Performance Benchmarks

pypaginate tracks performance automatically on every commit and pull request.

Live Dashboard

View the interactive benchmark charts:

The dashboard shows historical performance trends across all benchmark categories, updated automatically when changes merge to main.

What We Measure

Category	File	Description
Pagination	`test_pagination.py`	Core offset/cursor pagination throughput
Filtering	`test_filtering.py`	Filter engine across all operators
Sorting	`test_sorting.py`	Sort engine with various dataset sizes
Search	`test_search.py`	Text search and fuzzy matching
Pipeline	`test_pipeline.py`	End-to-end pipeline composition overhead
Scaling	`test_scaling.py`	1K to 1M items scaling behavior
FastAPI	`test_fastapi_perf.py`	HTTP endpoint response overhead
Serialization	`test_serialization.py`	Page model serialization speed
Overhead	`test_overhead.py`	Full ops to paginate to serialize path
Boundaries	`test_boundary.py`	Edge case performance
Comparison	`test_comparison.py`	pypaginate vs raw Python
Competitors	`test_competitors.py`	vs other pagination libraries

Running Locally

# Run all benchmarks
uv run pytest tests/perf --benchmark-enable -v

# Run specific category
uv run pytest tests/perf/test_pagination.py --benchmark-enable -v

# Save results for comparison
uv run pytest tests/perf --benchmark-enable --benchmark-autosave

# Compare against a saved baseline
uv run pytest tests/perf --benchmark-enable --benchmark-compare=0001

# Generate JSON output
uv run pytest tests/perf --benchmark-enable --benchmark-json=results.json

CI Pipeline

The full CI pipeline runs 40+ concurrent jobs across 4 Python versions and 3 operating systems:

        graph TD
    S[Setup] --> Q[Quality<br>ruff + mypy]
    S --> SEC[Security<br>bandit + pip-audit]
    S --> CQL[CodeQL]

    Q --> ARCH[Architecture<br>72 subtests]
    Q --> U1[Unit 3.11<br>Linux / macOS / Win]
    Q --> U2[Unit 3.12<br>Linux / macOS / Win]
    Q --> U3[Unit 3.13<br>Linux / macOS / Win]
    Q --> U4[Unit 3.14<br>Linux / macOS / Win]

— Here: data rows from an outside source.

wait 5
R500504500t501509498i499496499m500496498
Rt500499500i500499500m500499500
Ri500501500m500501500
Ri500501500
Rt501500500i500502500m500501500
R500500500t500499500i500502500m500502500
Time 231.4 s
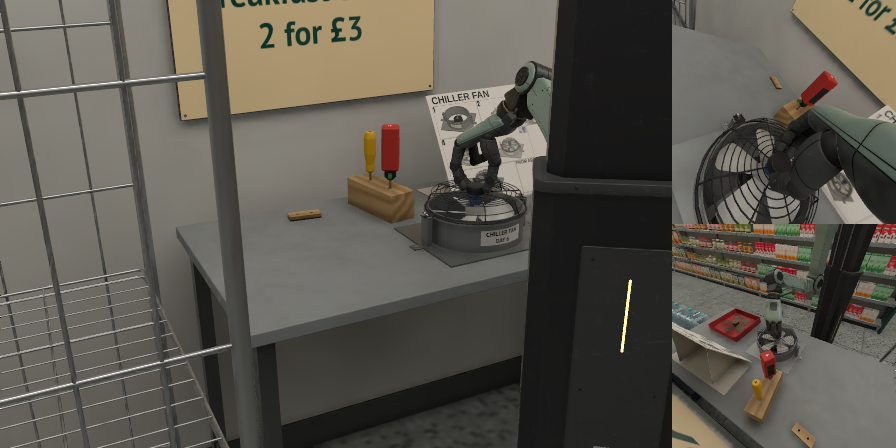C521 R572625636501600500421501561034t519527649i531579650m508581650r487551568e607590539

    U1 & U2 & U3 & U4 --> I[Integration<br>4 Py × 3 OS = 12 jobs]
    U1 & U2 & U3 & U4 --> E2E[E2E Tests<br>6 FastAPI flows]
    U1 & U2 & U3 & U4 --> PG[PostgreSQL<br>real Postgres 16]
    U1 & U2 & U3 & U4 --> PROP[Property<br>Hypothesis]
    U1 & U2 & U3 & U4 --> BENCH[Benchmarks<br>293 data points]
    U1 & U2 & U3 & U4 --> BUILD[Build<br>hatchling + twine]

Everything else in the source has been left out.